Дурная полоса эвфемично «цивилизационного», «национал-государственного», «социал-демократического», «корпоративного», «модерного», «постмодерного», «информационного», «сетевого», «постиндустриального» и пр. исчезновения капитализма, конечно, теперь ослабляется (в науке, но не в политике, в коей про него предпочитают продолжать помалкивать). Капитализм вновь получил «право на существование». Но подчас опять уже с обратным перегибом его абсолютизации» (Цит. изд. т.1. с. 77).

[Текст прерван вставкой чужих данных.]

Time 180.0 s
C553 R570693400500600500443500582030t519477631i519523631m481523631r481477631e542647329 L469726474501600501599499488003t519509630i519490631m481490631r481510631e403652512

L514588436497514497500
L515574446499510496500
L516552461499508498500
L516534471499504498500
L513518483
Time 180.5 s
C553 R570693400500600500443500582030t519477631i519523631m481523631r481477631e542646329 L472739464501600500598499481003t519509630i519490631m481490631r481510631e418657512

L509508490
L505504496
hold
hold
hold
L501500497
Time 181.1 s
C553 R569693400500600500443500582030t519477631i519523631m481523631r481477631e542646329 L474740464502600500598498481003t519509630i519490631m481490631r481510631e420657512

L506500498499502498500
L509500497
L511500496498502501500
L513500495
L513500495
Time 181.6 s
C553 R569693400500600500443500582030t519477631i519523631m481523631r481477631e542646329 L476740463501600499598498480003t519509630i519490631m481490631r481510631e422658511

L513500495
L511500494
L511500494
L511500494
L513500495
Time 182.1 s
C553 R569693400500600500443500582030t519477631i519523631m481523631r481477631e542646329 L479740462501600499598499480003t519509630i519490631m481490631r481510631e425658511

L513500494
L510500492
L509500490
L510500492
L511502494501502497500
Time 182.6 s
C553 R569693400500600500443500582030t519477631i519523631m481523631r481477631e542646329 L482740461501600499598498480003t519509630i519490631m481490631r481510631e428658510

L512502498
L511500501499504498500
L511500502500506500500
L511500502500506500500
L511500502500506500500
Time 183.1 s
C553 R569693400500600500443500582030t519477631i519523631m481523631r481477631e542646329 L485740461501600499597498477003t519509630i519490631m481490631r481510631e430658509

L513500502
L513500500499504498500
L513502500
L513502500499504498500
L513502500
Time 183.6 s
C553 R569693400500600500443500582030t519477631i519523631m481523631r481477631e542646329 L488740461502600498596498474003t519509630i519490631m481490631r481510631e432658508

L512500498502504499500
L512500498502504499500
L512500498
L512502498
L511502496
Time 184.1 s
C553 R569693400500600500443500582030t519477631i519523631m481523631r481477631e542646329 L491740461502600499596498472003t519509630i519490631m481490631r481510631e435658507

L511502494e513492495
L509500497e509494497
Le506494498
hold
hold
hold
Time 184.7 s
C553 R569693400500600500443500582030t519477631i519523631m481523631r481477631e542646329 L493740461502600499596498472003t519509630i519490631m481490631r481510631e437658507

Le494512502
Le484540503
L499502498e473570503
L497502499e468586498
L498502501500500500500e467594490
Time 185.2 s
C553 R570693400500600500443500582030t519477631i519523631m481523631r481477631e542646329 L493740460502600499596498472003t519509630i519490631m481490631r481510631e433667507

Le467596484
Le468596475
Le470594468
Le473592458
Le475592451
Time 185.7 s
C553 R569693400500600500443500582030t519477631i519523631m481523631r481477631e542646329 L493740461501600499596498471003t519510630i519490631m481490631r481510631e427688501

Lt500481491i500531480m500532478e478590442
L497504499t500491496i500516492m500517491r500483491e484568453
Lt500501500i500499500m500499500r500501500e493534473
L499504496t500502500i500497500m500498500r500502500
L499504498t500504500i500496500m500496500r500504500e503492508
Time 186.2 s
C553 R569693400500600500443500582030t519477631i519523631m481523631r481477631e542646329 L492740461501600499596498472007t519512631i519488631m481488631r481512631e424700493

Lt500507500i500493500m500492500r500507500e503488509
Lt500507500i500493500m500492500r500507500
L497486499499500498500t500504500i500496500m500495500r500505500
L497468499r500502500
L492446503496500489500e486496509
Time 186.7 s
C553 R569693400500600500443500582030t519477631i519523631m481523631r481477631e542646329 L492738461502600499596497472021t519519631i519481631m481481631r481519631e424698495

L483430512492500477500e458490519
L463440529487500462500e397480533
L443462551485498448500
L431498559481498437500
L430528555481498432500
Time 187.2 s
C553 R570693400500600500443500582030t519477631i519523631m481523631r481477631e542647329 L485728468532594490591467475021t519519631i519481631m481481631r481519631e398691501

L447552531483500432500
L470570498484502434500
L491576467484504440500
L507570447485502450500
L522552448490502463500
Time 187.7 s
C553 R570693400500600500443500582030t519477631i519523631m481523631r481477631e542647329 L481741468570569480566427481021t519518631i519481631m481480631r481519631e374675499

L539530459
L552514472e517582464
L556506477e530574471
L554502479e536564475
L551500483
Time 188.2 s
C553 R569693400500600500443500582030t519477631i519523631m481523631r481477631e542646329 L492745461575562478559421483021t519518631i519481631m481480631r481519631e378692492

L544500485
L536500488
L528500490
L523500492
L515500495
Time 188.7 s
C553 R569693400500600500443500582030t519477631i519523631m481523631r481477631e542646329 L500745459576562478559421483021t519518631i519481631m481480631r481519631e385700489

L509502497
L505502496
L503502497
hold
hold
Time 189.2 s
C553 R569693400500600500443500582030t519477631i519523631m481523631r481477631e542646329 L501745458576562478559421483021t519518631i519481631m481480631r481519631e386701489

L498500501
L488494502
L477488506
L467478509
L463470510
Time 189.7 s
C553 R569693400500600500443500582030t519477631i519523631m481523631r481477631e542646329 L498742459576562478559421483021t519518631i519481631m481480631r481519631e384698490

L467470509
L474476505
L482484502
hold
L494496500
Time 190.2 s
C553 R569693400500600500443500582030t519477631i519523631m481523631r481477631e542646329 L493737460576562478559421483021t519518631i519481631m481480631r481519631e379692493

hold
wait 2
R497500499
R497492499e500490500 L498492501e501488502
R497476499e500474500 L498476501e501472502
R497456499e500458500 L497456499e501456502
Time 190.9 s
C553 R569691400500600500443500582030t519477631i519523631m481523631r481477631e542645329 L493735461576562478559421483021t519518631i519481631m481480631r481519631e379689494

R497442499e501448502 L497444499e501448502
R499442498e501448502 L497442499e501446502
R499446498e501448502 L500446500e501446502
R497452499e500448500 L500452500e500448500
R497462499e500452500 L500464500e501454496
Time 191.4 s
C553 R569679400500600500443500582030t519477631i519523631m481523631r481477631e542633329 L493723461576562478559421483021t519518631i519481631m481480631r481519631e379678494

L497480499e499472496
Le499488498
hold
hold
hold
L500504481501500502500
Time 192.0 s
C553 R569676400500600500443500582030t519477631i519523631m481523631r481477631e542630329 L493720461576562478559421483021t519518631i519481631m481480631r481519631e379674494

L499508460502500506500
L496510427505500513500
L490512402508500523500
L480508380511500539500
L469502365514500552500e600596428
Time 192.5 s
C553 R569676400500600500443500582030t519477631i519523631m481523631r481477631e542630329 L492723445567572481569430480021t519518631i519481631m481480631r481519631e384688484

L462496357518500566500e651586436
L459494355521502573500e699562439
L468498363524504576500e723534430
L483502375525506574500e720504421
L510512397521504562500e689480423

Завершая тему критики А.С.Шушариным современной социологии, хотел бы заметить, что, во-первых, вряд ли корректно именовать хаосом разнообразие, множественность форм и направлений общественного сознания, а, во-вторых, в процессе познания происходит диалектический процесс развития, сопровождающийся отрицанием отрицания, качественными переходами от простейших форм к все более сложным, что означает постепенное приближение к абсолютной истине.
В заключение «Введения» хотел бы также отметить часто встречающуюся у А.С.Шушарина противоречивость его утверждений и оценок. Наряду с абсолютно верными выводами в его труде нередко встречаются явно противоположные по смыслу, а также ошибочные утверждения, с чем мы в дальнейшем будем неоднократно сталкиваться.